ДЕНТАЛЬНАЯ ПЛЕКСАЛГИЯ

При дентальной плексалгии развитие заболевания связано с патологией зубных сплетений. Чаще страдают женщины старше 40 лет.

Этиология поражения зубных сплетений:

· сложные удаления моляров, премоляров;

· проводниковые анестезии;

· остеомиелиты лунок;

· оперативные вмешательства на челюстях;

· удаление большого количества зубов в течение небольшого промежутка времени;

· выведение пломбировочного материала за верхушку корня зуба при эндодонтическом лечении, попадание пломбировочного материала в нижнечелюстной канал;

· инфекции;

· интоксикации;

· психическая травма.

Клиническая картина.

Для дентальной плексалгии характерны боли, которые носят мучительный, упорный, постоянный, жгучий характер. Постоянные боли временами приступообразно усиливаются, интенсивность их нарастает. Приступ, как правило, начинается с легкой тупой боли, через 20-30 минут на высоте пароксизма она приобретает выраженный симпаталгический характер, возникают вазомоторные расстройства. При купировании приступа остается тупая боль в альвеолярном отростке челюсти.

При поражении верхнего зубного сплетения, во время болевого пароксизма, боли могут иррадировать в твердое небо, скуловую, щечную, подглазничную область, висок, ухо, затылочную область, захватывать всю половину головы и верхнюю треть шеи.

При поражении нижнего зубного сплетения боль распространяется на дно полости рта, щечную, околоушно-жевательную области, верхний отдел шеи.

Приступы сопровождаются разнообразными вегетативными симптомами, которые обусловлены связями сплетения с вегетативными ганглиями (крылонебным узлом и верхним шейным симпатическим узлом).

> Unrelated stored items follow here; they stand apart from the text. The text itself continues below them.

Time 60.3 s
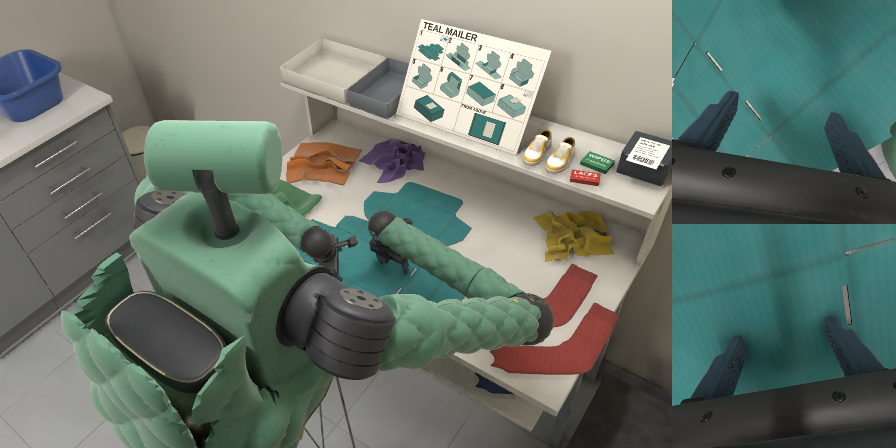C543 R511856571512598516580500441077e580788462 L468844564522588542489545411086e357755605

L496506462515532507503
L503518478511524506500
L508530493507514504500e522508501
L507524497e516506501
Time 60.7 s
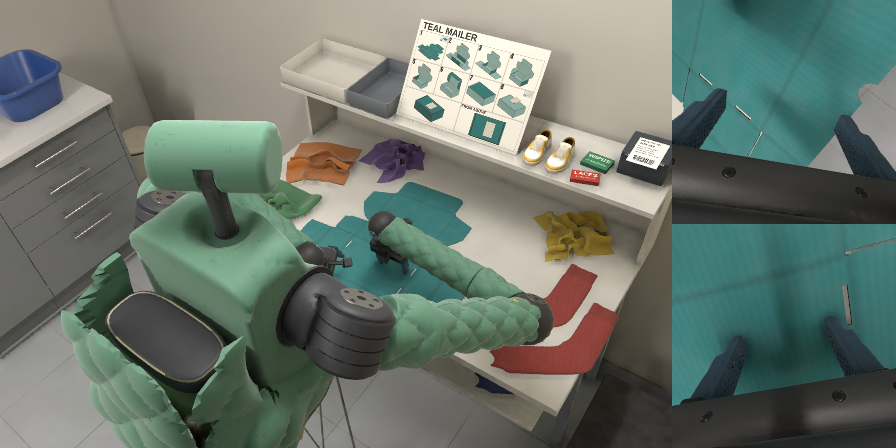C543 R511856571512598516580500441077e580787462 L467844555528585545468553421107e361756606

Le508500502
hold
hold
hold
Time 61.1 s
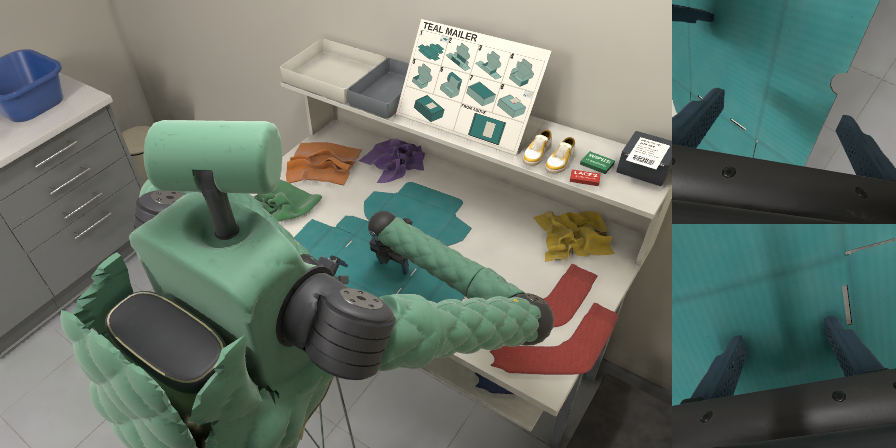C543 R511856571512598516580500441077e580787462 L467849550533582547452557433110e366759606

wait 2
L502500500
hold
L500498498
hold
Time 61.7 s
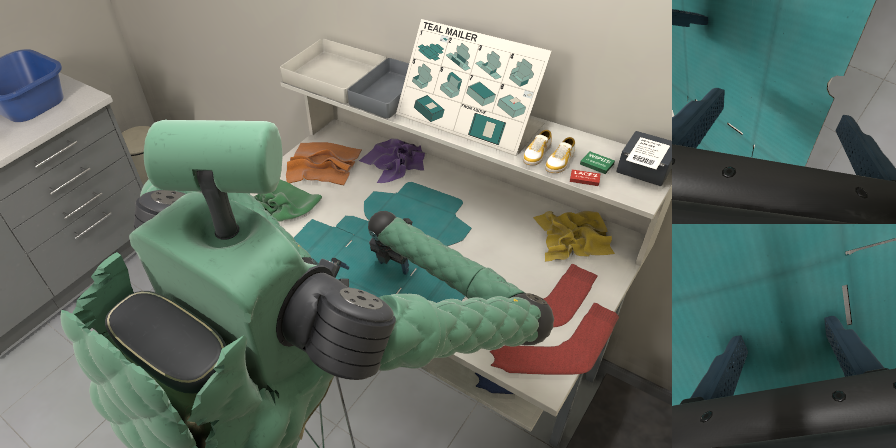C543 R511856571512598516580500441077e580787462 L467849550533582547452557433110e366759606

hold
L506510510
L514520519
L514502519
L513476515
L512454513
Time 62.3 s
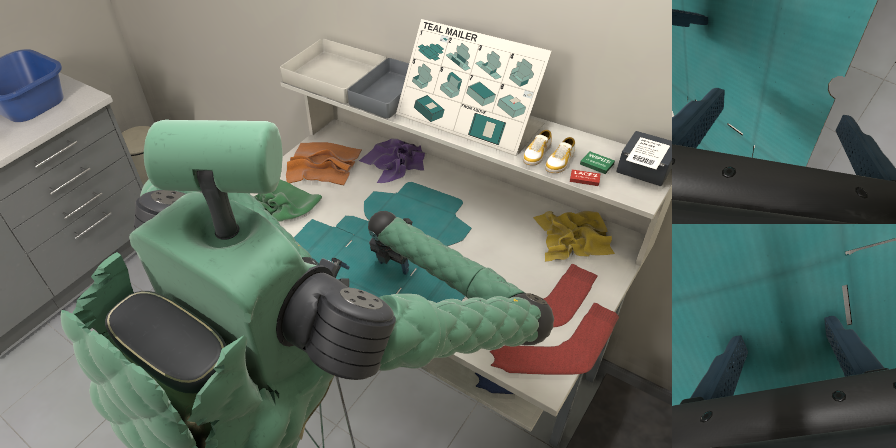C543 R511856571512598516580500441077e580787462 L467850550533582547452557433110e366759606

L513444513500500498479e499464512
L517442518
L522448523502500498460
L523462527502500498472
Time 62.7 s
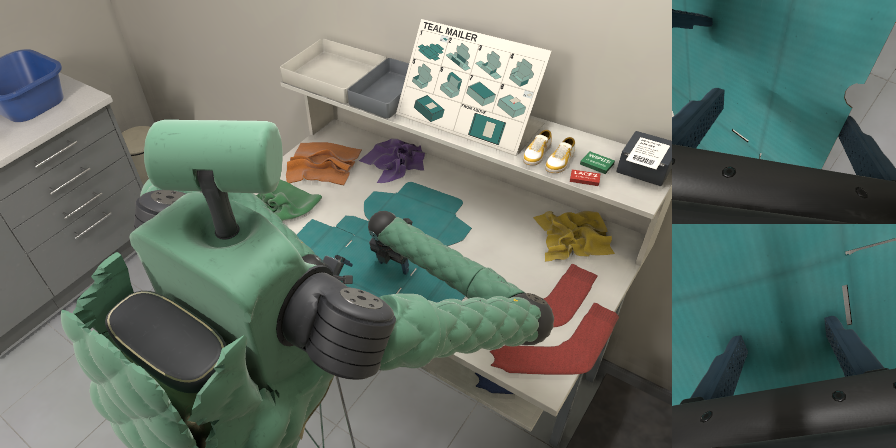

Доминантный очаг боли при дентальной плексалгии локализуется в области альвеолярного отростка, десен и зубов. При обследовании пациентов с дентальной плексалгией определяется резкая болезненность в области проекции пораженного зубного сплетения. На верхней челюсти, соответственно, в зоне 23, 25, 27, и 13, 15, 17 зубов. При пальпации в проекции зубного сплетения отмечается болезненность (при надавливании как на слизистую десны, так и в области кожи лица). У значительного числа пациентов отмечается гиперстезия слизистой десен и слизистой внутренней поверхности щеки и зубов в зоне пораженного зубного сплетения. Как правило, у больных с дентальной плексалгией наблюдается уменьшение болей во время приема грубой пищи и их усиление под влиянием эмоций, переохлаждения, неблагоприятных метеорологических факторов.

В отличие от невралгии тройничного нерва для дентальной плексалгии характерно:

· отсутствие курковых зон;

· отсутствие болей при пальпации в точках выхода тройничного нерва на лицо (точках Валле);

· наличие болезненности при пальпации области зубного сплетения;

· приступы болей при дентальной плексалгии носят более длительный характер (до 20 минут и более);

· при дентальной плексалгии в межприступном периоде остается локализованная боль в альвеолярном отростке в проекции зубного сплетения;

· иррадиация болей чаще не соответствует анатомическому расположению ветвей тройничного нерва.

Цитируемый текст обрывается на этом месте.